Сейчас он часто думал, как сложилось бы, находись он рядом с Карломаном, когда тот выходил навстречу своей судьбе. Они вдвоем уворачивались бы от меча обезумевшего короля и, помогая друг другу, быстрые, как все оборотни, смогли бы танцевать перед мечом, пока король не придет в себя и не успокоиться. А после Карломан объяснил бы ему, как важно держать себя в руках. Варох знал короля Хильдеберта: тот был вспыльчив, но и благороден, и им удалось бы заставить его одуматься... Если бы он был рядом!.. А теперь, независимо от исхода, второй сенешаль Арвернии никогда не простит себе, что, спеша на свадьбу сына, не внял предчувствию, касавшемуся Карломана. Если бы ему побольше чуткости, как у Номиноэ Мудрейшего! Но, как видно, он, привыкнув обретаться среди людей, утратил часть звериного чутья, слишком привык полагаться на очевидное глазам и рассудку. Если бы он осознал неладное, когда можно было предотвратить!
Королева вздохнула, возвращаясь к своим обязанностям.
- Ты говоришь, что "дети богини Дану" ждут известий? Боюсь, мне нелегко будет справиться с ними, ибо их воинственным сердцам был бы куда милее призыв к восстанию, чем к миру! И не стареющей женщине, измученной неусыпным страхом за единственного сына, усмирять могучих воинов...
- Я вижу перед собой героическую королеву, исполненную силы духа! - возразил Варох, вкладывая в эти слова всю свою веру. - Пусть нелегко будет укротить наши кланы, но для них все еще священна воля Карломана и имя королевы! "Дети богини Дану" должны учесть силу духа, что потребовалась тебе, дабы в такое время остаться королевой, а не испуганной матерью.

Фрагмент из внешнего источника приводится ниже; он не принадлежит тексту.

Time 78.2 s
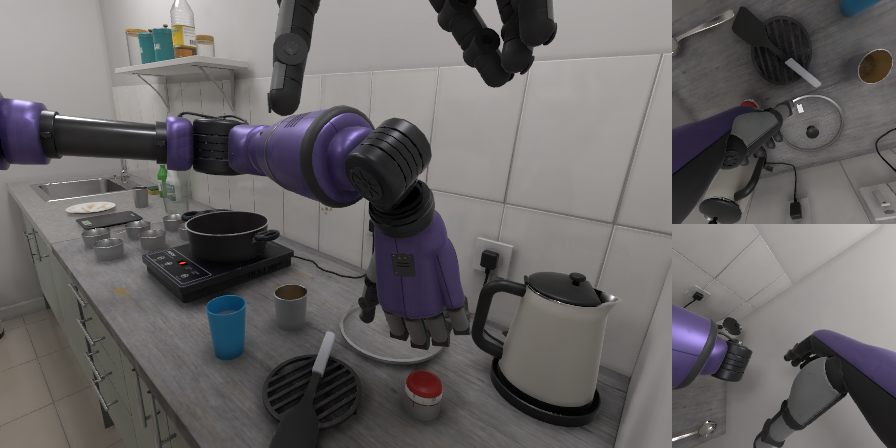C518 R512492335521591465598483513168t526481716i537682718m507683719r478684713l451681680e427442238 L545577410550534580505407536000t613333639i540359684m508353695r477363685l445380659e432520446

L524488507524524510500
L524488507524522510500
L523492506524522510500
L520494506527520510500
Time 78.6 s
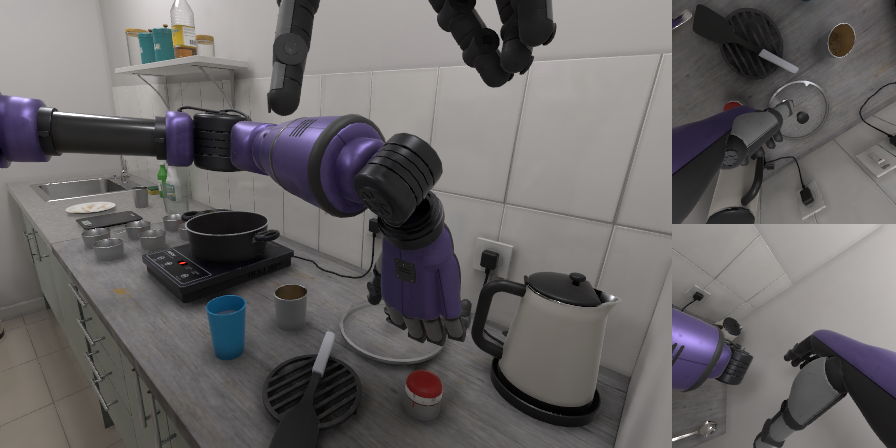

Слабая улыбка затрепетала на поблекших губах Гвиневеры.
- Благодарю тебя, Варох! И прошу поспешить в Дурокортер, к Карломану. Он до сих пор не приходит в себя, и, пока тело его выздоравливает, душа продолжает скитаться за пределами земной жизни. Может быть, ты сможешь ему помочь! Сейчас ему полезно присутствие каждого из близких. Кроме того, если человеческие лекари и жрецы не могут понять, что нужно для исцеления, быть может, ты найдешь правильный способ?

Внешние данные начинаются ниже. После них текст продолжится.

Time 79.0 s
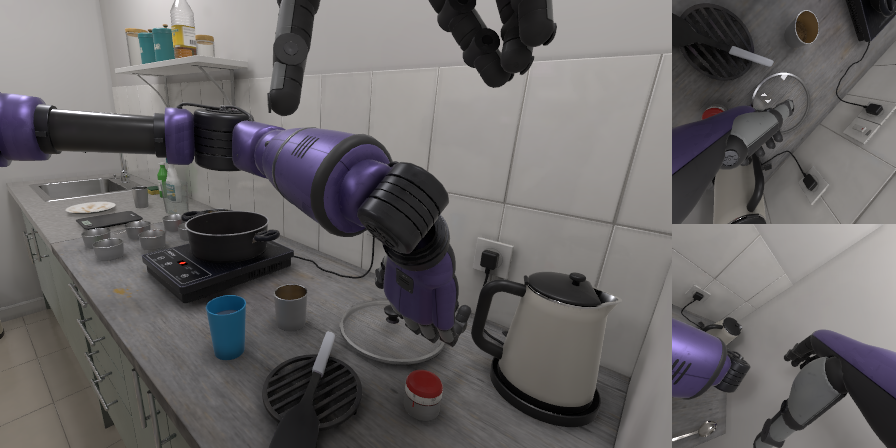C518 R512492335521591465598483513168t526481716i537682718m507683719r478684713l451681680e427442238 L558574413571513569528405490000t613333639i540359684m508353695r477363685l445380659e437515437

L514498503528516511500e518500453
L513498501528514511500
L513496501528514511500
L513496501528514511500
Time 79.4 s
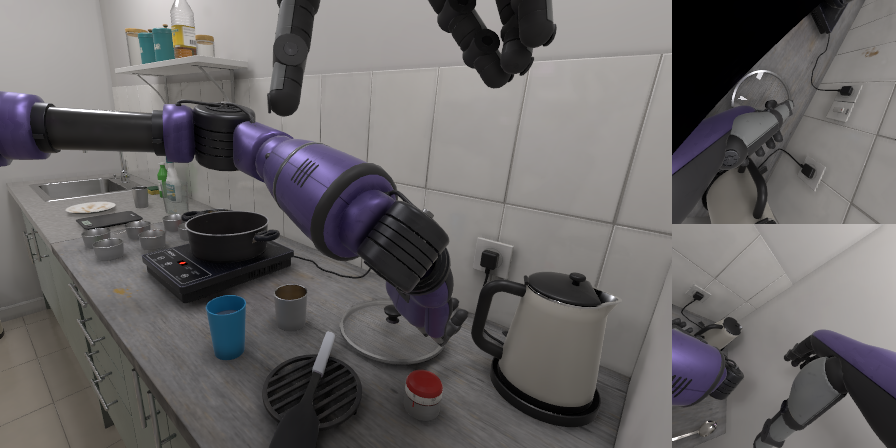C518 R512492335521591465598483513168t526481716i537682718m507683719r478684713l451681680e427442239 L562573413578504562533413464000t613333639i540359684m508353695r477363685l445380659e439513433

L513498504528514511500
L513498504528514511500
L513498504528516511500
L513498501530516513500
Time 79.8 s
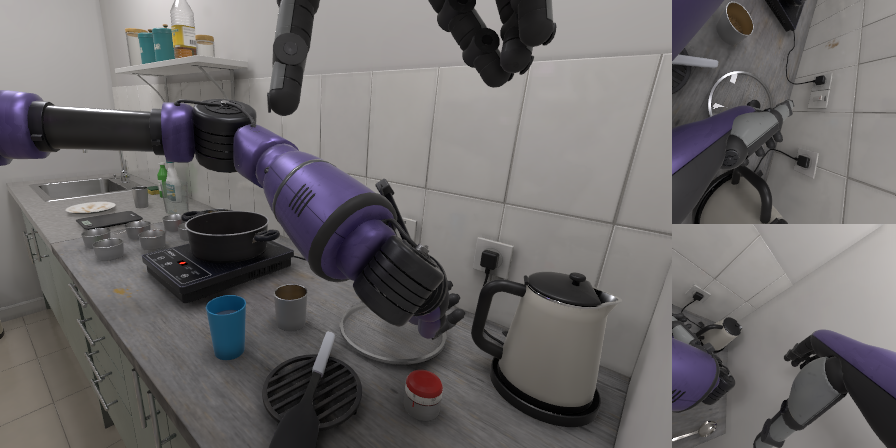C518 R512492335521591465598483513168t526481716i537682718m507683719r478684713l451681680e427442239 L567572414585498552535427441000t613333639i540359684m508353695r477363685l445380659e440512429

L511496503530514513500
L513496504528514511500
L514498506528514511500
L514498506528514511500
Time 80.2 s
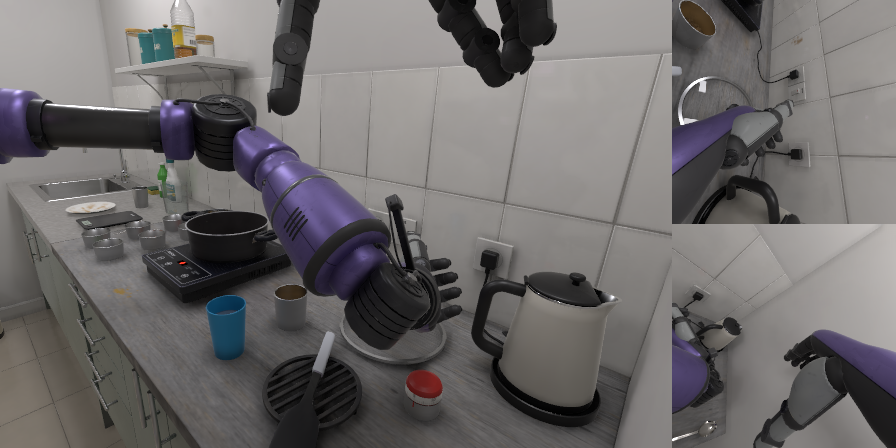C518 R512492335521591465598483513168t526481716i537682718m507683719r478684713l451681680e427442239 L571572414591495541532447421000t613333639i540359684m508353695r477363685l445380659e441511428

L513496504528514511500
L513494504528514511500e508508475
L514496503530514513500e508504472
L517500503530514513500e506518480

- Государыня, я верю, что Карломан останется жить! Номиноэ Озерный никогда не ошибается, - воскликнул Варох, стараясь говорить уверенно.

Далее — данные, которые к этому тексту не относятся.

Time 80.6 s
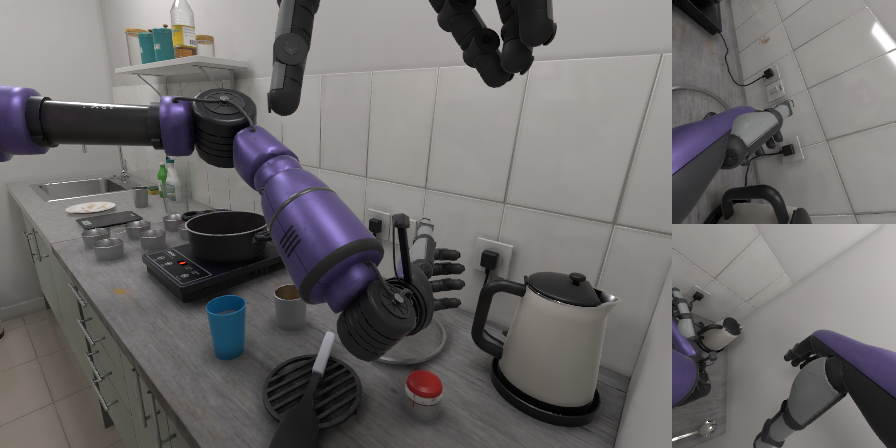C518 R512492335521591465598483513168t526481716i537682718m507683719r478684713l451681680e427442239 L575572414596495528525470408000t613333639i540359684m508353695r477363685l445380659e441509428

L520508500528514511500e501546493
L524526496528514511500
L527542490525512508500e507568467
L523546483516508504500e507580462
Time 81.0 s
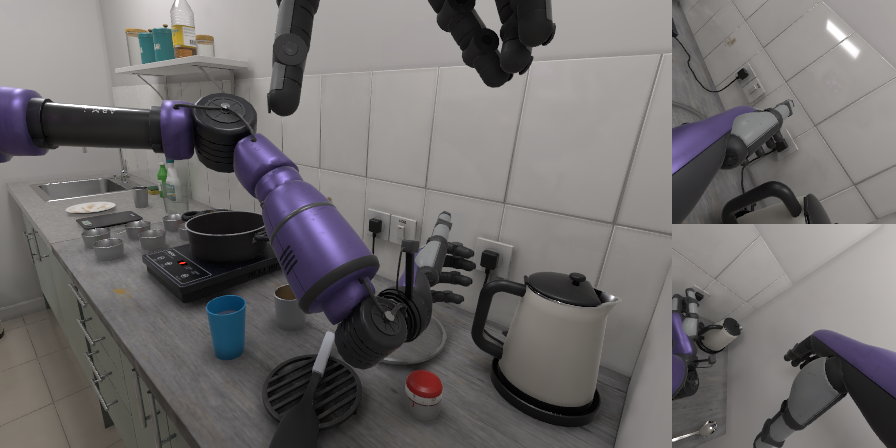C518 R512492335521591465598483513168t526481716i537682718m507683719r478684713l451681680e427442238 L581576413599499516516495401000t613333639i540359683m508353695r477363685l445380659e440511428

Светлые слезы блеснули в уголках глаз королевы Гвиневеры.
- Как хочется мне верить! - проговорила она с придыханием. Но тут же продолжала, справившись с собой: - И еще прошу тебя, помоги Ангеррану, которому приходится сейчас править Арвернией! Мой старший внук очень умен, он многому успел научиться у Карломана. Но он еще молод, а времена нынче наступили нелегкие. Поддержи его, помоги советом.
- Я обещаю, государыня! - клятвенным жестом произнес Варох. Обе просьбы были святы для него.